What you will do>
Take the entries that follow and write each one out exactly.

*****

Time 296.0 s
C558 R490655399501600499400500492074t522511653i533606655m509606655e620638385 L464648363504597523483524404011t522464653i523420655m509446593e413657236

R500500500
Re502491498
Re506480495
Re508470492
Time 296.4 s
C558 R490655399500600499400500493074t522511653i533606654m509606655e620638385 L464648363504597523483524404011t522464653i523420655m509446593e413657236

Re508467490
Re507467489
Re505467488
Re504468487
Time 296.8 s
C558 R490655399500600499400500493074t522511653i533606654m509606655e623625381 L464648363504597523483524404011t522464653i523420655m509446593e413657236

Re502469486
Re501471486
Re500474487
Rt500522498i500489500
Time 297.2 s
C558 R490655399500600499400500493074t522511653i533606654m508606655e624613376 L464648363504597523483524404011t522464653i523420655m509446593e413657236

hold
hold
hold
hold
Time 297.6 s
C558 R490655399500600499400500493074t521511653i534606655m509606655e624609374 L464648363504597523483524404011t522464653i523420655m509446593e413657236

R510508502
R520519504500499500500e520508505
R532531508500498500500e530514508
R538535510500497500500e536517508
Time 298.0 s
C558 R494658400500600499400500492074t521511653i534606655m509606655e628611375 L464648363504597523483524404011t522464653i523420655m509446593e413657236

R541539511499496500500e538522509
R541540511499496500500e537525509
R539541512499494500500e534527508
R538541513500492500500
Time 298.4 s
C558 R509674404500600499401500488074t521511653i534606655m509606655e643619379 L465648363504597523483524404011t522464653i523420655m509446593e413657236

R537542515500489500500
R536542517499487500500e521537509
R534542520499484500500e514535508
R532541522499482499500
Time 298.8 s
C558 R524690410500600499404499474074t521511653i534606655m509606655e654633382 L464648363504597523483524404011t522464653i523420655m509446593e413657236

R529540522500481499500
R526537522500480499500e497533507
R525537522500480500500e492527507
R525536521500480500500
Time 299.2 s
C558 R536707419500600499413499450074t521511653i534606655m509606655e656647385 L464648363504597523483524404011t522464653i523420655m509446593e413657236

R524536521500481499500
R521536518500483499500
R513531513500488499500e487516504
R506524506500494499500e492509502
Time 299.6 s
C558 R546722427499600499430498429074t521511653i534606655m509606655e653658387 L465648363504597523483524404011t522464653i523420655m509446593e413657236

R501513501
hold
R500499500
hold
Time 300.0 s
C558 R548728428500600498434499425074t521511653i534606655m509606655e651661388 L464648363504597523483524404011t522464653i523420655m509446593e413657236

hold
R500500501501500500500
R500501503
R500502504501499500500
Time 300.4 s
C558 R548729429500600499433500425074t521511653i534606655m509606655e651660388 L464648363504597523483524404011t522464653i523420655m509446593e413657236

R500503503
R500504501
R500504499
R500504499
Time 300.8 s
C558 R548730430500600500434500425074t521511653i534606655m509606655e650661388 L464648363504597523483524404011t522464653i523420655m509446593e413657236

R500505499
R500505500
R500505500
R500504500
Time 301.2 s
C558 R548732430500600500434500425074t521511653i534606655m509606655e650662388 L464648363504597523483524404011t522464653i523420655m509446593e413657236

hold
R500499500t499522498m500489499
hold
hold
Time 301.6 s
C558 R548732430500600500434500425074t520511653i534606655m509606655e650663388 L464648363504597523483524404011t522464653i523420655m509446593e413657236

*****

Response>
Time 296.0 s
C558 R490655399501600499400500492074t522511653i533606655m509606655e620638385 L464648363504597523483524404011t522464653i523420655m509446593e413657236

R500500500
Re502491498
Re506480495
Re508470492
Time 296.4 s
C558 R490655399500600499400500493074t522511653i533606654m509606655e620638385 L464648363504597523483524404011t522464653i523420655m509446593e413657236

Re508467490
Re507467489
Re505467488
Re504468487
Time 296.8 s
C558 R490655399500600499400500493074t522511653i533606654m509606655e623625381 L464648363504597523483524404011t522464653i523420655m509446593e413657236

Re502469486
Re501471486
Re500474487
Rt500522498i500489500
Time 297.2 s
C558 R490655399500600499400500493074t522511653i533606654m508606655e624613376 L464648363504597523483524404011t522464653i523420655m509446593e413657236

hold
hold
hold
hold
Time 297.6 s
C558 R490655399500600499400500493074t521511653i534606655m509606655e624609374 L464648363504597523483524404011t522464653i523420655m509446593e413657236

R510508502
R520519504500499500500e520508505
R532531508500498500500e530514508
R538535510500497500500e536517508
Time 298.0 s
C558 R494658400500600499400500492074t521511653i534606655m509606655e628611375 L464648363504597523483524404011t522464653i523420655m509446593e413657236

R541539511499496500500e538522509
R541540511499496500500e537525509
R539541512499494500500e534527508
R538541513500492500500
Time 298.4 s
C558 R509674404500600499401500488074t521511653i534606655m509606655e643619379 L465648363504597523483524404011t522464653i523420655m509446593e413657236

R537542515500489500500
R536542517499487500500e521537509
R534542520499484500500e514535508
R532541522499482499500
Time 298.8 s
C558 R524690410500600499404499474074t521511653i534606655m509606655e654633382 L464648363504597523483524404011t522464653i523420655m509446593e413657236

R529540522500481499500
R526537522500480499500e497533507
R525537522500480500500e492527507
R525536521500480500500
Time 299.2 s
C558 R536707419500600499413499450074t521511653i534606655m509606655e656647385 L464648363504597523483524404011t522464653i523420655m509446593e413657236

R524536521500481499500
R521536518500483499500
R513531513500488499500e487516504
R506524506500494499500e492509502
Time 299.6 s
C558 R546722427499600499430498429074t521511653i534606655m509606655e653658387 L465648363504597523483524404011t522464653i523420655m509446593e413657236

R501513501
hold
R500499500
hold
Time 300.0 s
C558 R548728428500600498434499425074t521511653i534606655m509606655e651661388 L464648363504597523483524404011t522464653i523420655m509446593e413657236

hold
R500500501501500500500
R500501503
R500502504501499500500
Time 300.4 s
C558 R548729429500600499433500425074t521511653i534606655m509606655e651660388 L464648363504597523483524404011t522464653i523420655m509446593e413657236

R500503503
R500504501
R500504499
R500504499
Time 300.8 s
C558 R548730430500600500434500425074t521511653i534606655m509606655e650661388 L464648363504597523483524404011t522464653i523420655m509446593e413657236

R500505499
R500505500
R500505500
R500504500
Time 301.2 s
C558 R548732430500600500434500425074t521511653i534606655m509606655e650662388 L464648363504597523483524404011t522464653i523420655m509446593e413657236

hold
R500499500t499522498m500489499
hold
hold
Time 301.6 s
C558 R548732430500600500434500425074t520511653i534606655m509606655e650663388 L464648363504597523483524404011t522464653i523420655m509446593e413657236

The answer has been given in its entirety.